Advertisement

Cloud of Sulfuric Acid at Swedish Plant Fells 10; 300 Evacuated

Share
United Press International

A cloud of sulfuric acid leaked from the Nobel Works chemical plant in central Sweden on Thursday and spread over a square-mile area, injuring 10 people who inhaled the fumes and forcing the evacuation of 300 others.

Rescue workers said that by early today they had not brought the leak of corrosive gas under control at the plant in the town of 36,000, 200 miles west of Stockholm.

“We have tried to disperse the gas with fans around the pipe, but the problem is major,” said Fire Chief Lars Ekberg.

Advertisement

The Nobel Works plant is named for Alfred Nobel, the Swedish millionaire inventor of dynamite whose will in 1895 established the prestigious Nobel prizes.

Medical aides at a provisional emergency clinic set up at a school said they treated 10 injured people with doses of cortisone and oxygen.

The gas, known by its makers as Oleum, can cause permanent damage to the lungs and breathing passages, but long-term effects can be averted by heavy doses of cortisone.

The incident was the third major gas accident in two months. Poisonous methyl isocyanate gas leaked from a Union Carbide pesticide plant in Bhopal, India, Dec. 3, killing more than 2,000 people.

A series of 11 explosions and a fire at a Pemex liquid gas distribution center in a working-class neighborhood in Mexico City on Nov. 19 killed 452 people and injured more than 4,000. Authorities later blamed gas leaking from several storage tanks that was ignited by a gas flare.

Swedish officials said the leak at Karlskoga occurred when a pipe froze during a power failure last week at the plant, where explosives, chemical products and pharmaceuticals are made.

Advertisement

The resulting cloud of gas spread over an area estimated at about one square mile, officials said.

Police closed off the town center and warned residents to stay indoors and keep windows, doors and ventilation systems closed.

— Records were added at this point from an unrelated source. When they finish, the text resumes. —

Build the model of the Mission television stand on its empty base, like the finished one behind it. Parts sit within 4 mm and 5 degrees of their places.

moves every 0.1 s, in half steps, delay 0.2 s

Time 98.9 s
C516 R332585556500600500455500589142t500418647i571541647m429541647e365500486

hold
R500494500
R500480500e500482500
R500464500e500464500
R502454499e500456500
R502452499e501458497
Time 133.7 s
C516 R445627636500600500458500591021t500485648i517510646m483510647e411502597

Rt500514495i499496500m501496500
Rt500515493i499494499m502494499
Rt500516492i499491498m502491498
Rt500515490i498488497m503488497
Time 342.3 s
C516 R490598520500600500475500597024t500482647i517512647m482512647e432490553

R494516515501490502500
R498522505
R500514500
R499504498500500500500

Many residents were reported to have complained of throat irritation.

“The personnel are working now primarily to diminish the fumes so they can get to the leak,” said Nobel Works information assistant Gertie Agren.

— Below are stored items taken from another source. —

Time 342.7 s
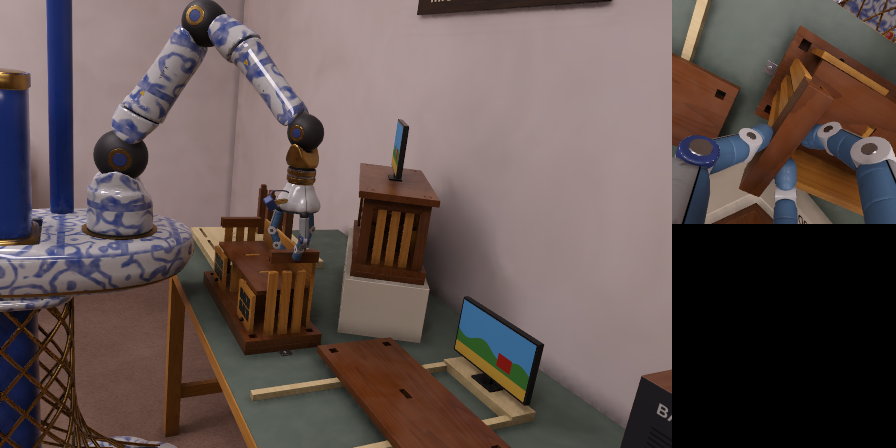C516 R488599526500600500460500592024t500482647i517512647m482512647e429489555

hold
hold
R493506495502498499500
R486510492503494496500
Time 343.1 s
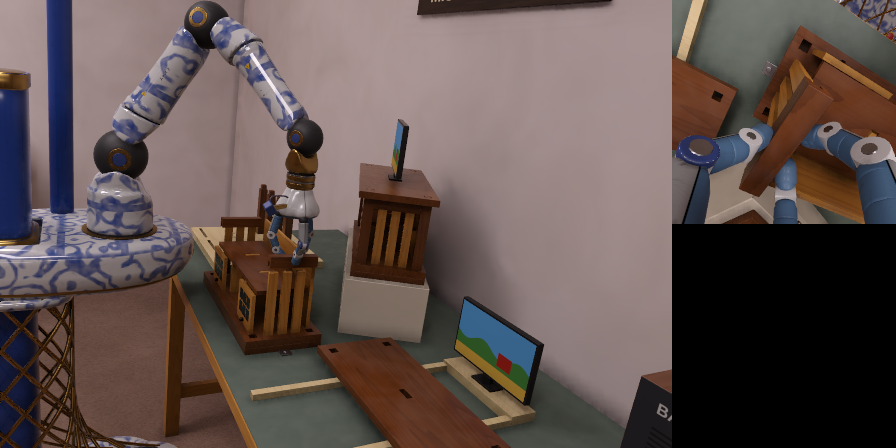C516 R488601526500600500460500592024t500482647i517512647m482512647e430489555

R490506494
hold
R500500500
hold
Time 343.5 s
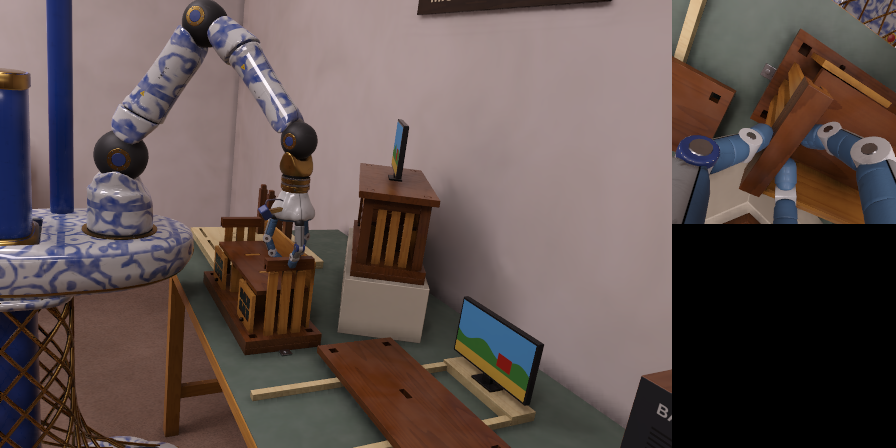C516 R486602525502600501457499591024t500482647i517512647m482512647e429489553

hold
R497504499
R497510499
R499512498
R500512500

The leak was traced to one room at the factory, but workers reported they could not find the exact point of the break in the enclosed, fume-packed area.

They said that more than a ton of the toxic chemical was being emptied from a storage tank because the leak could not be stopped.

A similar accident occurred in southern Sweden two years ago, but the gas drifted out to sea and did not endanger a residential area.